I was one of those weird kids who had very little friends and who would rather watch educational television than play soccer; and so I did. I would watch something like five or six hours a day for years. From second grade to eighth grade. As you can imagine, I acquired an impressive intellect about myself.
I had never had many friends and was tormented by my peers constantly for my social awkwardness. Later, I was tormented because it was discovered that I had High Functioning Autism, which most people lack the ability to distinguish between Full Autism. My knowledge and my ability to solve intellectual problems was the only thing that gave me self esteem. So I learned more.
Moving forward again though, my abandoning of Christianity wasn't terrible. Sure, I cried for a little bit. There was the fear of what would happen after I died, and I grappled with that for awhile.
To help grapple with it, I googled some weird thing and found this place. I read through a lot of the post and the comments, and found a reference to Zeitgeist, with the claim that it would explain a lot of it.
I realized Jesus was just some pagan rehashing of Judaism, which was itself a rehashing of a particular bread of Egyptian paganism that only lasted until King Tutankhamen ascended the thrown.
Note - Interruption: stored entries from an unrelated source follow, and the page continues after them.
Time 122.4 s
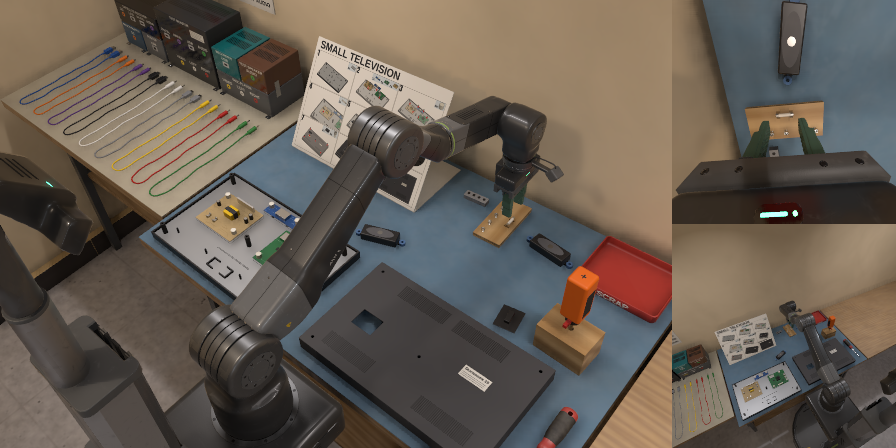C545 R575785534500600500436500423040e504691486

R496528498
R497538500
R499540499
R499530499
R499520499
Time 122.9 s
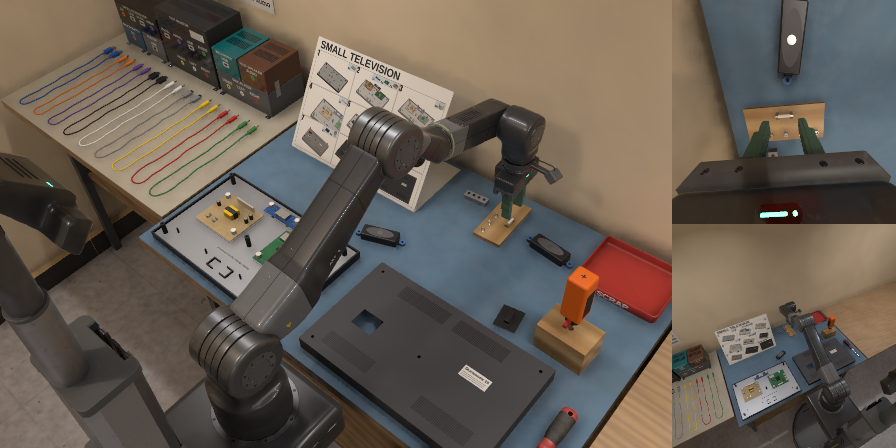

Now broken from my last ties to Christianity, I had no reason to believe in god. I suppose the idea that Jesus was a historical figure was all that kept me from Atheism. I guess I still had a bit of attachment to it... lol.
I became angry at all of the nonsense in the world. It wasn't a burning, heat of the moment, kind of anger. It was a calm, logical, and cold sort of anger, not quite hate. It was because of this that I began to debate the worst of the bunch: the Fundamentalists.
Weeks upon weeks of debating them, and with the help of the other Atheists who happened to be there, I learned more about evolution and what science is than I had for those years of educational television that had come previously. The best way to understand science is to understand pseudoscience.
It seemed like each day I found another reason to not believe in god. Another fallacy, another atrocity, another lack of reason, and more disbelief.
Eventually, I realized that Zeitgeist is a bunch of crap made by a crazy conspiracy theorist spouting half-truths, much like the fundamentalists, and I dropped that reason for Atheism. I had all of the other reasons though now.
I hear many people agonizing about how much of their lives they lost to religion. For me, I'm glad to say it wasn't like that. I wouldn't have wanted myself to give up religion earlier, but I wouldn't have wanted to lose it later either. My faith wasn't crushed by some outside source, leaving me vulnerable and without direct. I crushed it. I left it when I was ready.
It was like a favorite blanket. As a little kid, I would not have wanted it taken from me. I'm glad I had it. As I got older though, I matured, and I gave it up when I was ready. It was never ripped from me. On that regard I am lucky.